Helm fonctionne avec le compte de service "par défaut". Vous devez lui fournir des autorisations.
Pour les autorisations en lecture seule:
kubectl create rolebinding default-view --clusterrole=view --serviceaccount=kube-system:default --namespace=kube-system
Pour l'accès administrateur: Par exemple: pour installer des packages.

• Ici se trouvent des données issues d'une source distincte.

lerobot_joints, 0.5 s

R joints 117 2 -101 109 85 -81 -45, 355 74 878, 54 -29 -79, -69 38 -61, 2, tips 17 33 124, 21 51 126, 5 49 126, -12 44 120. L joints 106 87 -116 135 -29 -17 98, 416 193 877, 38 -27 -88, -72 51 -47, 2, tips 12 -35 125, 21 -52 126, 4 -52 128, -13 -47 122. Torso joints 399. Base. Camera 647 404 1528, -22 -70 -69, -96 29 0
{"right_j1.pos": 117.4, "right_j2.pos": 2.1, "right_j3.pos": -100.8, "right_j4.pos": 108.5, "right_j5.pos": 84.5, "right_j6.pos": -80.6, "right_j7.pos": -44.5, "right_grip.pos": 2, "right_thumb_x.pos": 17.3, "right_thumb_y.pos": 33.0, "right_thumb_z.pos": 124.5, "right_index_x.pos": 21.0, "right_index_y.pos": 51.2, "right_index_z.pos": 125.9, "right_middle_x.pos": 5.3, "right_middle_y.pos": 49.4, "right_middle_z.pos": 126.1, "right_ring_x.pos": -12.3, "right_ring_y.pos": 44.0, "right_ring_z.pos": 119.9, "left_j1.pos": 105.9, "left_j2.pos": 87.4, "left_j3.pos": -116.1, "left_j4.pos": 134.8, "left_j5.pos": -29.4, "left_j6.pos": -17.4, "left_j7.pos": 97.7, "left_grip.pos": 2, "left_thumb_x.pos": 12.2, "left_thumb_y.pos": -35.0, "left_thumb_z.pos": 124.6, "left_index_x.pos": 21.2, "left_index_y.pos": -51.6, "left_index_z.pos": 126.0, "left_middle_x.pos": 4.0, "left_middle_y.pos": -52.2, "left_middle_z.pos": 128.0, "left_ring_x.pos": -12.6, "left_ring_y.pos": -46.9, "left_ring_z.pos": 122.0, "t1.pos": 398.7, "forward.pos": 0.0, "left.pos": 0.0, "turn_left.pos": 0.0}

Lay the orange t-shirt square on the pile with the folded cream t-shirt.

kubectl create clusterrolebinding add-on-cluster-admin --clusterrole=cluster-admin --serviceaccount=kube-system:default
kubectl create clusterrolebinding add-on-cluster-admin --clusterrole=cluster-admin --serviceaccount=kube-system:default, puis couru, helm listje reçois toujoursError: configmaps is forbidden: User "system:serviceaccount:tiller:default" cannot list configmaps in the namespace "tiller": no RBAC policy matched
Le compte de service par défaut ne dispose pas des autorisations API. Helm doit probablement se voir attribuer un compte de service et ce compte de service doit disposer des autorisations API. Consultez la documentation RBAC pour accorder des autorisations aux comptes de service: https://kubernetes.io/docs/admin/authorization/rbac/#service-account-permissions
apiVersion: v1
kind: ServiceAccount
metadata:
name: tiller
namespace: kube-system
---
apiVersion: rbac.authorization.k8s.io/v1
kind: ClusterRoleBinding
metadata:
name: tiller
roleRef:
apiGroup: rbac.authorization.k8s.io
kind: ClusterRole
name: cluster-admin
subjects:
- kind: ServiceAccount
name: tiller
namespace: kube-system
kubectl apply -f your-config-file-name.yaml
puis mettez à jour l'installation de barre pour utiliser serviceAccount:
helm init --service-account tiller --upgrade
J'ai eu cette erreur en essayant d'installer le motoculteur en mode hors ligne, je pensais que le compte de service `` timon '' n'avait pas assez de droits, mais il s'avère qu'une politique réseau bloquait la communication entre le timon et le serveur api.
La solution était de créer une politique de réseau pour le timon permettant toutes les communications de sortie du timon
Si vous utilisez un cluster EKS AWS et sont confrontés à la question interdit ( par exemple : forbidden: User ... cannot list resource "jobs" in API group "batch" in the namespace "default"alors cela a fonctionné pour moi:
Solution:
--clusterrole=cluster-admin, ce qui résoudra certainement les problèmes d'autorisations, mais pourrait ne pas être le correctif souhaité. Il est préférable de créer vos propres comptes de service, rôles (cluster) et liaisons de rôle (cluster) avec les autorisations exactes dont vous avez besoin.